Liver King
Primal Living Built on Steroid Lies
Brian Johnson, known online as Liver King, became one of the most viral fitness influencers on the internet by eating raw organ meats on camera and claiming his remarkably muscular physique was the product of an ancestral lifestyle. Shirtless, blood-stained, and surrounded by raw liver, he preached nine "ancestral tenets" to millions of followers while selling a line of supplements called Ancestral Supplements. The entire premise of his brand was that modern humans had lost their way and that returning to primal eating and living habits could transform anyone's body. It was all a lie.
In November 2022, leaked emails between Johnson and a bodybuilding coach revealed that he was spending approximately eleven thousand dollars per month on a cocktail of performance-enhancing drugs, including testosterone, human growth hormone, and other anabolic compounds. The fitness YouTuber Derek of More Plates More Dates published the emails, and the evidence was unambiguous. The physique that Johnson attributed to raw liver and ancestral living was, in reality, the product of a sophisticated and expensive steroid regimen that he had systematically hidden from his audience.
After the emails went viral, Johnson released an apology video admitting to steroid use.
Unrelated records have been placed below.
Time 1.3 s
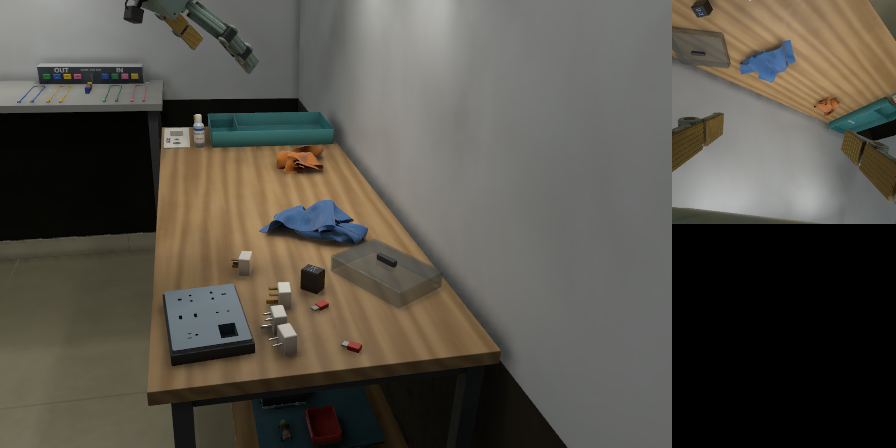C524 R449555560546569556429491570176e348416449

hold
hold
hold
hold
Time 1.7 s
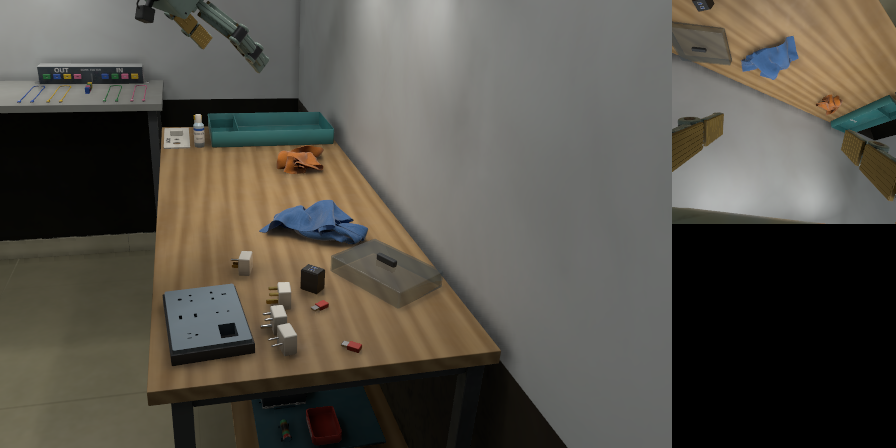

But the damage was already done. His supplement company had generated substantial revenue based on the implicit promise that its products were responsible for his appearance. A class-action lawsuit followed, alleging that consumers had been defrauded by marketing that fundamentally misrepresented how Johnson achieved his physique. Beyond the financial fraud, his promotion of raw organ meat consumption posed genuine health risks to followers who adopted the practice, as uncooked organ meats can carry dangerous bacteria and parasites.
The Liver King saga stands as a particularly brazen example of the fake natural phenomenon in fitness media. Johnson did not merely exaggerate his results or omit inconvenient details -- he constructed an entire theatrical identity around the premise that his body was proof of concept for a lifestyle philosophy, knowing the entire time that the real explanation was a medicine cabinet full of performance-enhancing drugs. The millions of followers who bought his supplements or changed their diets based on his claims were investing in a fiction.